Anyone who follows the YouTube community at all should be well aware of who Dan Howell is. Under the previous screen name of danisnotonfire, the British YouTuber started posting to the site in 2009 and with each video, gained more traction. By 2011, Howell became known for his quirky, awkward, super relatable videos and his friendship with Phil Lester (YouTuber AmazingPhil). Together, the duo dabbled in everything from gaming videos, to craft videos, to radio hosting, to book writing and touring. But as time has gone on, the internet has seen less and less of Dan‘s presence. Video uploading became more inconsistent and irregular, before he took a nearly year long hiatus from the channel that ended on June 13, 2019 with a video titled “Basically I’m Gay.”
It starts with the announcement of “SPOILER ALERT. I’M NOT STRAIGHT,” before diving into a forty-five minute video against a solid black backdrop and a light somewhere off-camera that slowly rotates through the colors of the rainbow. The video breaks down his life and how he got to the point he’s at today, all while being told in typical-Dan fashion, dripping with sarcasm and self-depreciating jokes, as he covers difficult topics like internalized homophobia, bullying, and suicide.
“Let me tell you a queer little story
about a boy named Dan Howell.”
Howell grew up in an environment that often negatively attached the word ‘gay’ to behaviors and things that were abnormal, or weird, or not obviously masculine. During his years in school, Dan found that kids were regularly forcing this word onto his identity, even before he understood what the word meant. In pop culture at the time, and in society in general, ‘gay’ and “f****t” were often insults. Add in the self-realization that he may actually be gay and you’ve created the perfect concoction for brewing internalized homophobia and self-hatred.
After the demise of his preferred friend group, some extremely physical bullying, and a summer away, Daniel decided to re-align and find friends elsewhere within the school. This was hope for a new beginning and a more tolerable year, but unfortunately kids aren’t keen to forgetting so easily. The abuse surrounding his sexuality continued and now even his
friends were participating. All the while, he was trying to convince himself that he was straight and absolutely could not be ‘gay’.
‘Harmless’ bullying and ‘boys will be boys’ turned into actual threats against Dan‘s life and well-being. The experience was terrifyingly isolating and sent him spiraling into the lowest, darkest point of his life.

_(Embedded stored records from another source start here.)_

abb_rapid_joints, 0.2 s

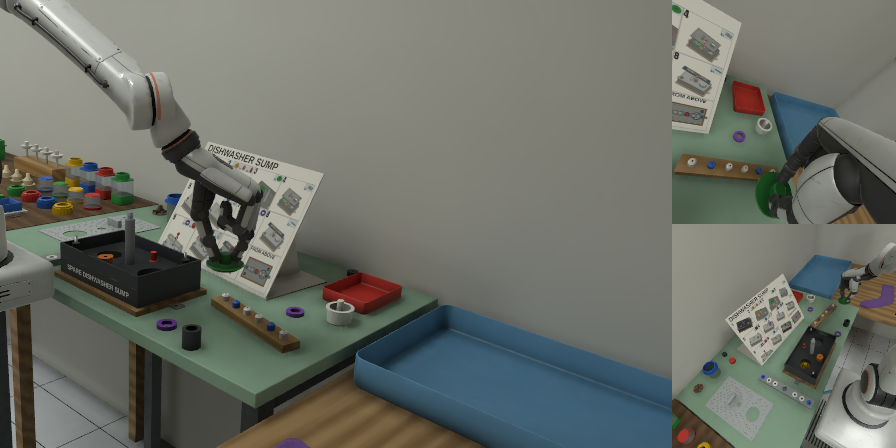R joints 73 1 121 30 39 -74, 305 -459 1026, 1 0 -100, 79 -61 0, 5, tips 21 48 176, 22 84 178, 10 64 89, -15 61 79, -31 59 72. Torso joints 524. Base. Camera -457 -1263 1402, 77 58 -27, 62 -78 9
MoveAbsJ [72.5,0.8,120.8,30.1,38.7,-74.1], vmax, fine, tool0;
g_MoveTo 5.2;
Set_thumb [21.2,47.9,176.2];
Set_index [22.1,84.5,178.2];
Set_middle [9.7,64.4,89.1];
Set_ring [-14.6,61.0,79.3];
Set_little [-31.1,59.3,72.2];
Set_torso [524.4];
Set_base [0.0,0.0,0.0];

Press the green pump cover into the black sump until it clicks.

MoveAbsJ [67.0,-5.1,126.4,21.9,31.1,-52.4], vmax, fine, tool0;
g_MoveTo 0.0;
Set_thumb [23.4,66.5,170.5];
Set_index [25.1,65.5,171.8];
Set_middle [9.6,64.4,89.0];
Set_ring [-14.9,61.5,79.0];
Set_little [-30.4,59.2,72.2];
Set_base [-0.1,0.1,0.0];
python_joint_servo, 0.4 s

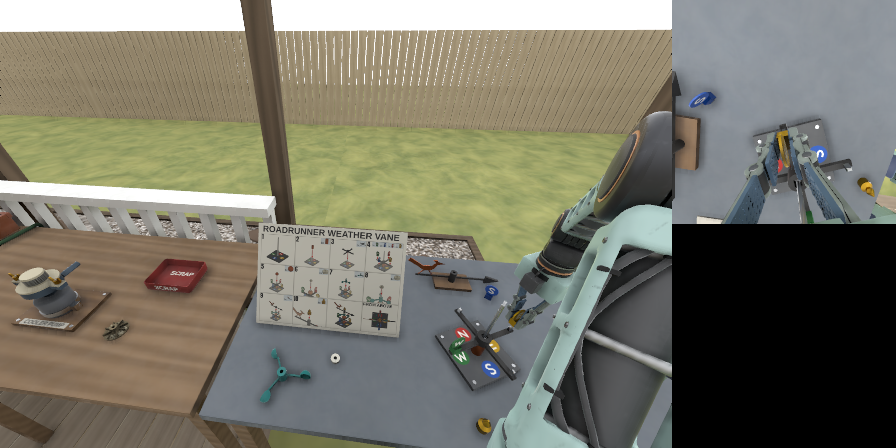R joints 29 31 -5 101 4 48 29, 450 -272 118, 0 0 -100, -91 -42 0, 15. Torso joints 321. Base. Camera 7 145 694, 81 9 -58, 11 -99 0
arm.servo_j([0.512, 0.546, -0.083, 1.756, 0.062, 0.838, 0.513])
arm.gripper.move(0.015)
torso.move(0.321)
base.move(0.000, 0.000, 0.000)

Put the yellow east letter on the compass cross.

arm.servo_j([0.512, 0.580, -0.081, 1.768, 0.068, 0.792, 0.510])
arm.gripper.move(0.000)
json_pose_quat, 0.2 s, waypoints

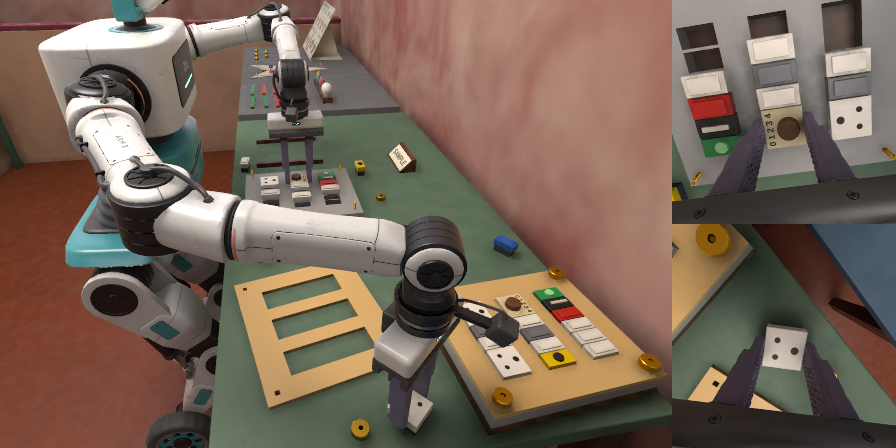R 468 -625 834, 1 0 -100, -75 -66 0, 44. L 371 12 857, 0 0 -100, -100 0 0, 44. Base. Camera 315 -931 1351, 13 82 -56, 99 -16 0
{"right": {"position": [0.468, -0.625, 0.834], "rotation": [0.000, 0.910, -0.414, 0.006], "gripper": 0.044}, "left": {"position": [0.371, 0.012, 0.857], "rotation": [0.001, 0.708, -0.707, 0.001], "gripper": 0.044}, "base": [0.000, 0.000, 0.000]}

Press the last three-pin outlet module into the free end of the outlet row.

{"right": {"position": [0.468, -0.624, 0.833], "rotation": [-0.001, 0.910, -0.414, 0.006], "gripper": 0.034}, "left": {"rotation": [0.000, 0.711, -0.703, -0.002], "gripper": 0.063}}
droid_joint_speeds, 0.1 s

It’s at this point in the video (TW), that the twenty-seven year old reveals he attempted to take his own life. It’s a moment, a secret, no one around him has ever been privy to prior to now. Naturally then, he jumps in and jokes that, spoiler. Everything obviously turned out okay!
“[…] I thought I was trapped in a situation forever. When, in reality, the entire world I lived in and my life changed completely. I thought it was hopeless. When, in reality, there was so much to hope for and that’s it. Time changes everything.”
A decent chunk of the remaining twenty-five minutes sheds light on how grateful Dan is to have failed in his attempt, before launching into his YouTube career.
For years, fans of danisnotonfire have inquired about his relationship with best friend and flatmate, Phil. Briefly, Dan entertains the subject as a means to say, yes, something is there, but that part of their lives is private and just for them. Which is their prerogative. As well as to take time to discuss that the speculation and forcing of labels over the years has been not-so-great.
You never know what someone else in life is going though, public figure or not. Whether someone chooses to publicly share and post about their sexuality is not for you or anyone else to decide. There’s a multitude of reasons why someone may not be out, loud, and proud about their sexuality. Some of which may include life-threatening situations.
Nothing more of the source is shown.